Точно так же, как в его крови возникают бури и протуберанцы, завихрения и взрывы, умирает бесчисленное количество микроскопических форм, выпадает мертвый осадок, уносится раскаленным кровотоком, так и во Вселенной сталкиваются потоки плазмы и пучки лучей, раскаленные сгустки и трепещущие магнитные поля, в результате чего умирают звезды, образуются «черные дыры», возникают новые светила и луны, опадают ослепительные метеорные дожди.

По тем же сверхчеловеческим законам происходят битвы, как та, в результате которой погибла Троя. В его теле, раскаленном от жара, словно в полуденный зной, несутся боевые колесницы, ступают шеренги воинов, сходятся в рукопашной, пронзают друг друга копьями, охватывают фланги, посылают в прорыв кавалерию. Там блестят щиты, ударяют в доспех наконечники. Гектор схватился с Ахиллом, его мертвое тело, привязанное к колеснице героя, колотится по пыльной равнине. И горит и рушится город, и пожар стекленеет, перевертывается в голубом заливе, по которому пышно, под парусами, плывет корабль.

Он подумал, погружаясь в сладостную дремоту, что бытие, возникшее из совершенного Бога, в своей недостаточности и ущербности есть болезнь Бога. И исцеление возможно лишь при обратном поглощении бытия Богом.

День медленно угасал, окно становилось розовым, голубым, меркло. В кабинет шумно вбегали дети, но их тут же уводила встревоженная жена. Ему была сладостна приближавшаяся беспомощность. Вспоминались детские переживания, когда болезнь вызывала повышенную нежность, бесконечную заботливость бабушки, и он наслаждался своей немощью, окруженный бабушкиными хлопотами, тревогами, воздыханиями.

Нашел в себе силы встать. Зажег в изголовье высокий торшер. Снял с книжной полки Бунина. Снова улегся и открыл наугад.
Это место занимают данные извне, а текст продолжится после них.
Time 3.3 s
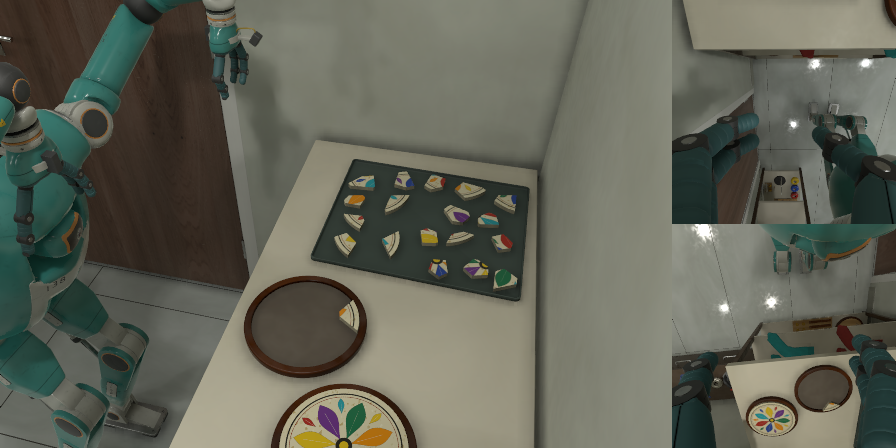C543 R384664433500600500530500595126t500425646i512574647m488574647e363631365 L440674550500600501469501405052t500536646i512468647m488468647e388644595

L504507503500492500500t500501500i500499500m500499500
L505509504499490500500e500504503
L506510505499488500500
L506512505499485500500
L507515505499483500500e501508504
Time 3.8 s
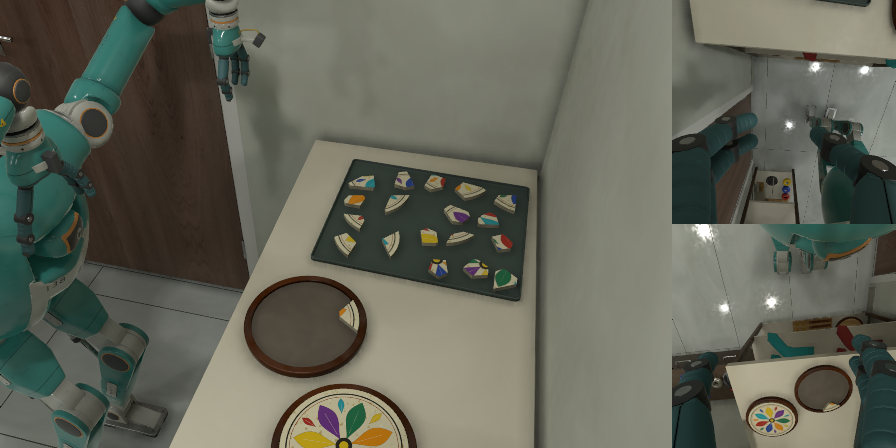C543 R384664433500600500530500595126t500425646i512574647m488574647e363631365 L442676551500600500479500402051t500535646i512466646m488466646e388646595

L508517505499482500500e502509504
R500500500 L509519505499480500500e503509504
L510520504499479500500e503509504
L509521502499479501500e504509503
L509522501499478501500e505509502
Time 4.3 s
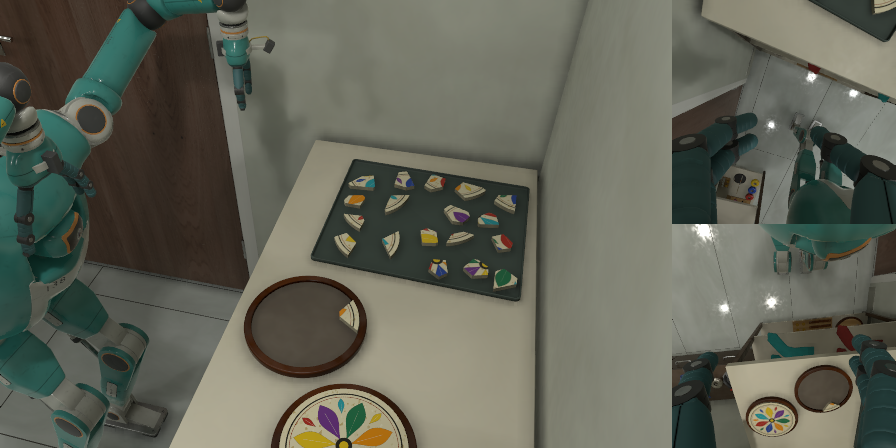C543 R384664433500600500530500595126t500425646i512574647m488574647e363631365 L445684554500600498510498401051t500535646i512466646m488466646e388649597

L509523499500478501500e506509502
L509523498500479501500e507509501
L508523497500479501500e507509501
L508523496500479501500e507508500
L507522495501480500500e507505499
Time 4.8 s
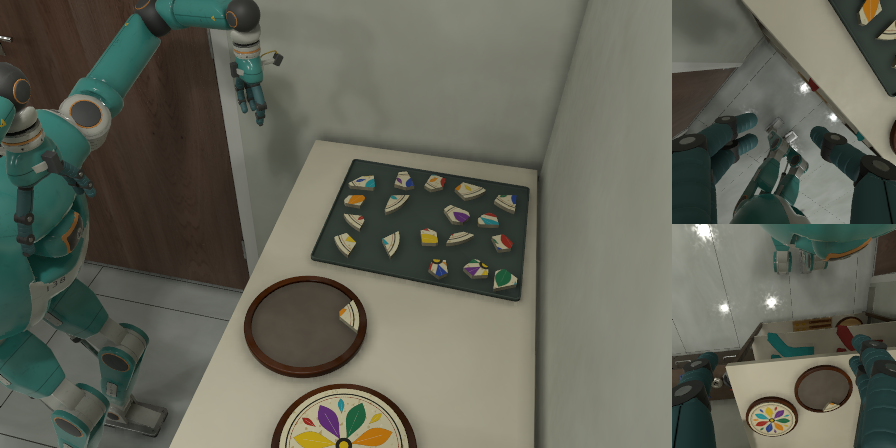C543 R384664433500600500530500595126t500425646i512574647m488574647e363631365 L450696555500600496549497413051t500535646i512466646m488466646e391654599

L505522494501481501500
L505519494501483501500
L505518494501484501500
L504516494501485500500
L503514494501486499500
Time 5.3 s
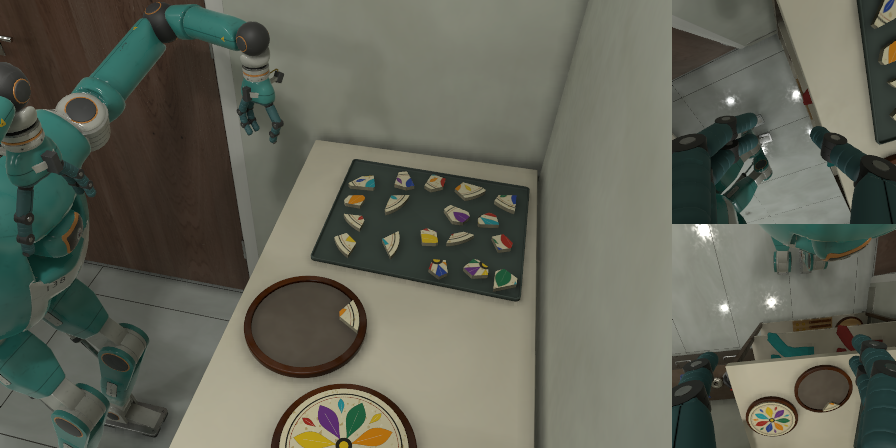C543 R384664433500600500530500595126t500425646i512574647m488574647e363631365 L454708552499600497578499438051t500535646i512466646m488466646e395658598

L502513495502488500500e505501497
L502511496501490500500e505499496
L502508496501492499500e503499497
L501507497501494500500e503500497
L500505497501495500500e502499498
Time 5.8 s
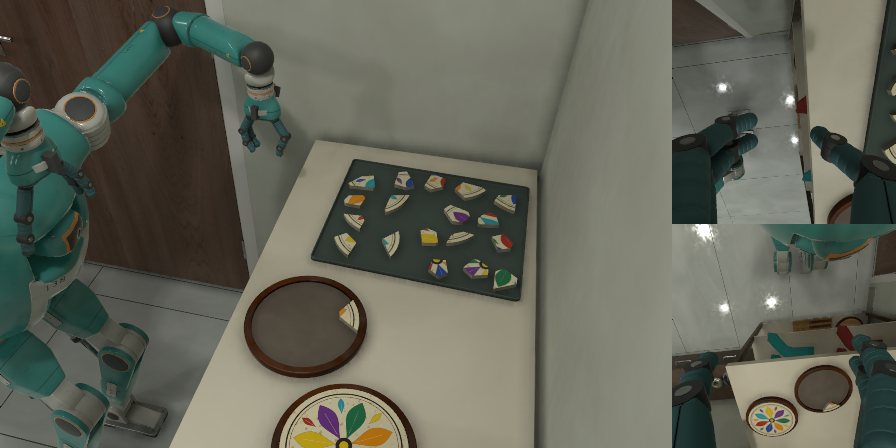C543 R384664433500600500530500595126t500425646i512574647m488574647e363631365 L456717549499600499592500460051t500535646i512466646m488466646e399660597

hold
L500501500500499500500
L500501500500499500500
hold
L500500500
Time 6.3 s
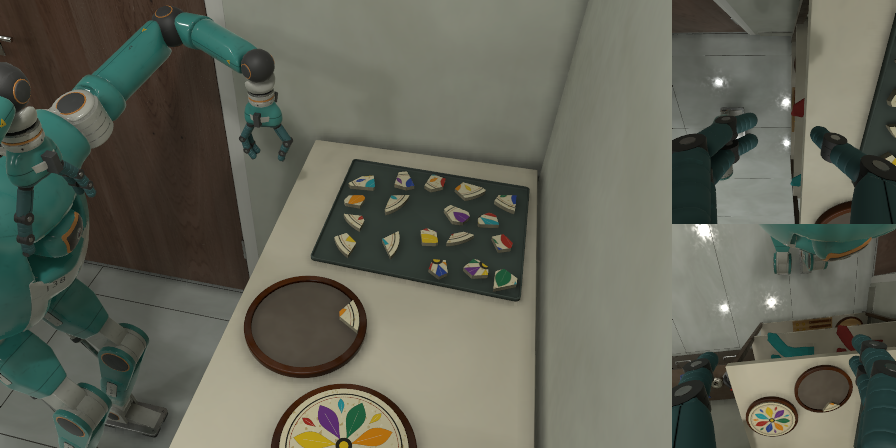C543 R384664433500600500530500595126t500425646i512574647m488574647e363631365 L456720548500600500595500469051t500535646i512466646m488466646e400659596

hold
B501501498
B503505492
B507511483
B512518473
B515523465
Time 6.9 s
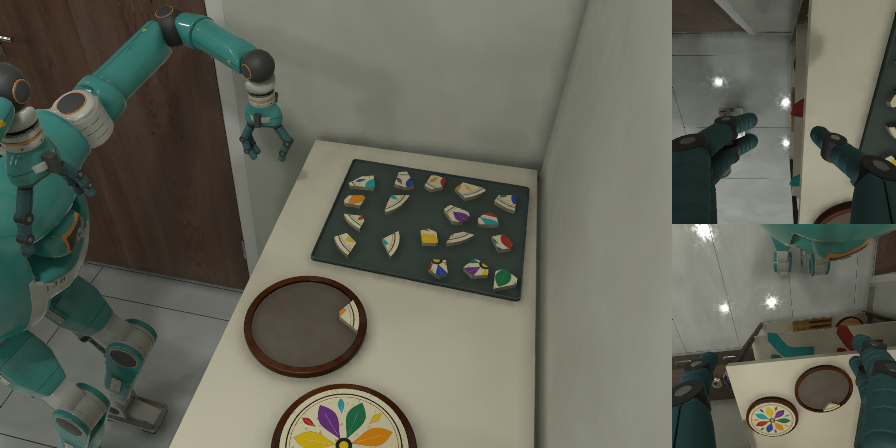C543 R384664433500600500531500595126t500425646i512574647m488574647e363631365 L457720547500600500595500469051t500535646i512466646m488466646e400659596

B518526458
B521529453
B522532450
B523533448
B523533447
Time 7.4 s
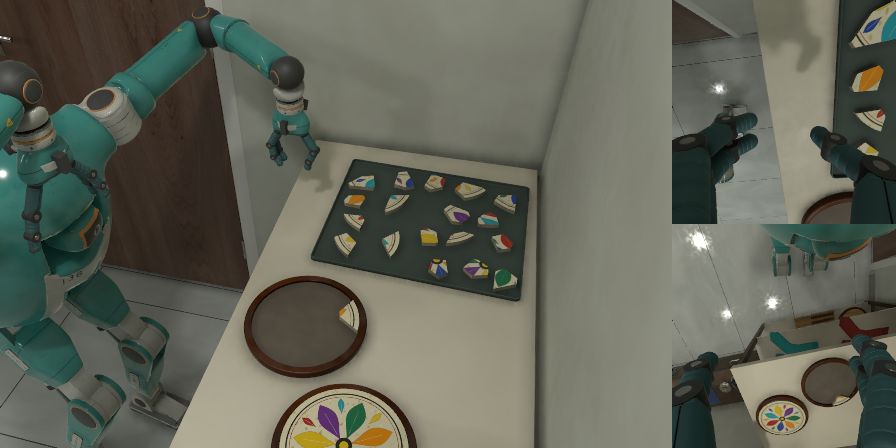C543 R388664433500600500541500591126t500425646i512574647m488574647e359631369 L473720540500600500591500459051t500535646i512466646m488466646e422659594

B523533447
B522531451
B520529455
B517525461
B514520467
Стал читать небольшой, страшный по изобразительности и достоверности рассказ о ночной крещенской метели, когда воют и носятся в степи свирепые вихри, скрипит под полозьями окаменелый снег и, заметенный сугробом, умирает нищий странник. Достоверность описания была такова, что вытеснила явь. Вечерний кабинет с мягко горящим торшером сменился синей морозной степью, жгучей поземкой, в которой брел, опираясь на палку, старик в латаном зипуне.

Вошла жена, принесла градусник. Он засунул под мышку хрупкое стеклянное изделие с маленькой красной цифрой на столбике, словно в него была запаяна капелька крови.

- Горишь, - сказала Валентина, кладя ему руку на лоб. Он чувствовал ее прохладную руку, слышал, как шумит за окнами вечерний город, как громко в коридоре играют дети. Вытащил градусник, протянул жене. Та испуганно ахнула:

- Сорок!…

- Поставь мне, пожалуйста, чай с лимоном, - попросил он. - И накрой торшер красной косынкой. Так делала бабушка.